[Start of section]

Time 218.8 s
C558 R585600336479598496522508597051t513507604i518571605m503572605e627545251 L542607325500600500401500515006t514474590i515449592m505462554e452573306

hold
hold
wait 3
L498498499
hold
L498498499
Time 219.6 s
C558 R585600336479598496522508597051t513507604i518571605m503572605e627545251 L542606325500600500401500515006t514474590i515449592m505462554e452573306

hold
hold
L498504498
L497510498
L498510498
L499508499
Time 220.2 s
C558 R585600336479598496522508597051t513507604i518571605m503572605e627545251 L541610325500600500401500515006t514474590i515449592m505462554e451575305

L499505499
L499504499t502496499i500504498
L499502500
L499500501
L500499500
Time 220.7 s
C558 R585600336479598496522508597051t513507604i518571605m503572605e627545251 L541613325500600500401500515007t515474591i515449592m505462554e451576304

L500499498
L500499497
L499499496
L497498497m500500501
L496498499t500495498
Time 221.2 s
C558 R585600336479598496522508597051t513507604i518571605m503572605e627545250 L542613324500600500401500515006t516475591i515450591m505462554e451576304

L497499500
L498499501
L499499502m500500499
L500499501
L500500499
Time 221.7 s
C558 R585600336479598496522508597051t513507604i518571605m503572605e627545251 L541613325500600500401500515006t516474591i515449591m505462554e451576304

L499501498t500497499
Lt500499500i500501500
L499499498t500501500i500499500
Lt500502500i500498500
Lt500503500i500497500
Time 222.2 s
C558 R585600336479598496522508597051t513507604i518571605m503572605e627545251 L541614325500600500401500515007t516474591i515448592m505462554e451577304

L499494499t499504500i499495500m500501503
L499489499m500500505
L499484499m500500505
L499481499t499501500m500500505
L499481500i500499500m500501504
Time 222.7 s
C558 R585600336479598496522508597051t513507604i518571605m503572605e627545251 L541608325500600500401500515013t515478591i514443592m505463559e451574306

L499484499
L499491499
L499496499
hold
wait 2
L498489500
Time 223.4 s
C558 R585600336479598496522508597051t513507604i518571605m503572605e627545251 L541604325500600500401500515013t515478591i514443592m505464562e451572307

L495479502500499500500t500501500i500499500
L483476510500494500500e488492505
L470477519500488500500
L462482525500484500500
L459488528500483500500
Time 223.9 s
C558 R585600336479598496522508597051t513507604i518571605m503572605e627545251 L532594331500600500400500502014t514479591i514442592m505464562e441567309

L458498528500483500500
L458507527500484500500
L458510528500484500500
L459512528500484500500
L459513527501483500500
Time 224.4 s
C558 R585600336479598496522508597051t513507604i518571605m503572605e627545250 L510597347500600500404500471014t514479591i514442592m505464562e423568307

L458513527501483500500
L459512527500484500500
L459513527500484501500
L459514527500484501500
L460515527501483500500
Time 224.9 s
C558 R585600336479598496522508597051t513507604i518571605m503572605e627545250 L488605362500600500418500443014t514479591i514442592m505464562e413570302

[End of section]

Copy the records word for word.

Time 218.8 s
C558 R585600336479598496522508597051t513507604i518571605m503572605e627545251 L542607325500600500401500515006t514474590i515449592m505462554e452573306

hold
hold
wait 3
L498498499
hold
L498498499
Time 219.6 s
C558 R585600336479598496522508597051t513507604i518571605m503572605e627545251 L542606325500600500401500515006t514474590i515449592m505462554e452573306

hold
hold
L498504498
L497510498
L498510498
L499508499
Time 220.2 s
C558 R585600336479598496522508597051t513507604i518571605m503572605e627545251 L541610325500600500401500515006t514474590i515449592m505462554e451575305

L499505499
L499504499t502496499i500504498
L499502500
L499500501
L500499500
Time 220.7 s
C558 R585600336479598496522508597051t513507604i518571605m503572605e627545251 L541613325500600500401500515007t515474591i515449592m505462554e451576304

L500499498
L500499497
L499499496
L497498497m500500501
L496498499t500495498
Time 221.2 s
C558 R585600336479598496522508597051t513507604i518571605m503572605e627545250 L542613324500600500401500515006t516475591i515450591m505462554e451576304

L497499500
L498499501
L499499502m500500499
L500499501
L500500499
Time 221.7 s
C558 R585600336479598496522508597051t513507604i518571605m503572605e627545251 L541613325500600500401500515006t516474591i515449591m505462554e451576304

L499501498t500497499
Lt500499500i500501500
L499499498t500501500i500499500
Lt500502500i500498500
Lt500503500i500497500
Time 222.2 s
C558 R585600336479598496522508597051t513507604i518571605m503572605e627545251 L541614325500600500401500515007t516474591i515448592m505462554e451577304

L499494499t499504500i499495500m500501503
L499489499m500500505
L499484499m500500505
L499481499t499501500m500500505
L499481500i500499500m500501504
Time 222.7 s
C558 R585600336479598496522508597051t513507604i518571605m503572605e627545251 L541608325500600500401500515013t515478591i514443592m505463559e451574306

L499484499
L499491499
L499496499
hold
wait 2
L498489500
Time 223.4 s
C558 R585600336479598496522508597051t513507604i518571605m503572605e627545251 L541604325500600500401500515013t515478591i514443592m505464562e451572307

L495479502500499500500t500501500i500499500
L483476510500494500500e488492505
L470477519500488500500
L462482525500484500500
L459488528500483500500
Time 223.9 s
C558 R585600336479598496522508597051t513507604i518571605m503572605e627545251 L532594331500600500400500502014t514479591i514442592m505464562e441567309

L458498528500483500500
L458507527500484500500
L458510528500484500500
L459512528500484500500
L459513527501483500500
Time 224.4 s
C558 R585600336479598496522508597051t513507604i518571605m503572605e627545250 L510597347500600500404500471014t514479591i514442592m505464562e423568307

L458513527501483500500
L459512527500484500500
L459513527500484501500
L459514527500484501500
L460515527501483500500
Time 224.9 s
C558 R585600336479598496522508597051t513507604i518571605m503572605e627545250 L488605362500600500418500443014t514479591i514442592m505464562e413570302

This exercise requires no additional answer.